Mergia Konstantina (Dina)
Dr K. Mergia is responsible for the Fusion Technology Programme of NCSRD and coordinator of the related activities of fifteen (15) researchers. She is supervisor of four PhD theses in the field of Fusion Materials. Member of the Fusion for Energy (F4E) governing board. Greek representative in the European Neutron Scattering Association, evaluator of the RADIATE project (access to ion beam centers), member of the editorial board of the Hellenic Neutron Association (HENA) newsletter.
Her research topics refer to fusion materials research, radiation damage, plasma facing materials and components, phase transformations and transport phenomena, ceramic-metal interactions, surface oxidization phenomena, material engineering (porosity, internal stresses, oxidation barriers, materials joining) and magnetic materials (FeCr alloys and steels, magnetic thin films, spin-glasses).

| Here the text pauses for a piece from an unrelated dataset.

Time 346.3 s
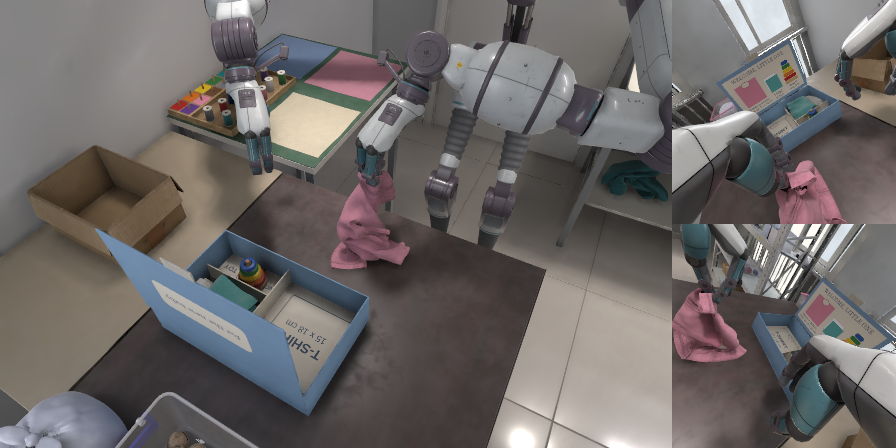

She has been scientific responsible and work-package leader for several European and IAEA projects and tasks of the European Fusion Programme. The total funding obtained for these projects was 4.5 M€ (2003-2020). Research areas of these projects are on fusion materials, materials for extreme environments and aerospace materials and components.
She has authored more than 80 publications in peer reviewed journals, more than 100 publications in conference proceedings and more than 100 scientific reports. She is acting as a referee in 12 journals. She has strong collaborative links with many eminent European Research Centres and Universities such as Rutherford Appleton Laboratories, UK, SCK CEN, Belgium, Culham Centre for Fusion Energy, UKAEA, UK, Helmholtz-Zentrum Dresden-Rossendorf, Germany, TECNALIA Research and Innovation, Spain, Technical University of Turin, Italy, Polish Academy of Science, Institute of Physics, Poland. These collaborative links have been materialized through common publications and research projects.
She has developed extensive laboratory facilities in the areas of a) structural characterization of materials from nano- to macro-scale (X-Ray diffractometer, X-Ray reflectometer, field emission scanning electron microscope with energy dispersive spectrometer, X-Ray fluorescence spectrometer), b) mechanical properties (nano- and micro-depth sensing indenters, universal testing machine, impulse excitation apparatus), c) defects in materials (positron annihilation lifetime spectrometer), d) electrical properties of materials (electrical apparatus), e) sample fabrication and processing (magnetron sputtering apparatus, high temperature systems), and f) metallography (optical microscopes, polishers, electropolisher).